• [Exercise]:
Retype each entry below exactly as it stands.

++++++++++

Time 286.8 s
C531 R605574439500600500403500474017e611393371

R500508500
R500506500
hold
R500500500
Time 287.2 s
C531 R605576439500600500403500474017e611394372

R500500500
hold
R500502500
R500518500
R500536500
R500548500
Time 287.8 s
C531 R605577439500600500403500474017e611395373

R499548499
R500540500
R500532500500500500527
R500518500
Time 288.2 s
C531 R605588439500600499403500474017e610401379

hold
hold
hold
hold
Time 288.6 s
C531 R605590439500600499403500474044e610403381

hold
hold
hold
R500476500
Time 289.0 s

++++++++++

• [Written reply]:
Time 286.8 s
C531 R605574439500600500403500474017e611393371

R500508500
R500506500
hold
R500500500
Time 287.2 s
C531 R605576439500600500403500474017e611394372

R500500500
hold
R500502500
R500518500
R500536500
R500548500
Time 287.8 s
C531 R605577439500600500403500474017e611395373

R499548499
R500540500
R500532500500500500527
R500518500
Time 288.2 s
C531 R605588439500600499403500474017e610401379

hold
hold
hold
hold
Time 288.6 s
C531 R605590439500600499403500474044e610403381

hold
hold
hold
R500476500
Time 289.0 s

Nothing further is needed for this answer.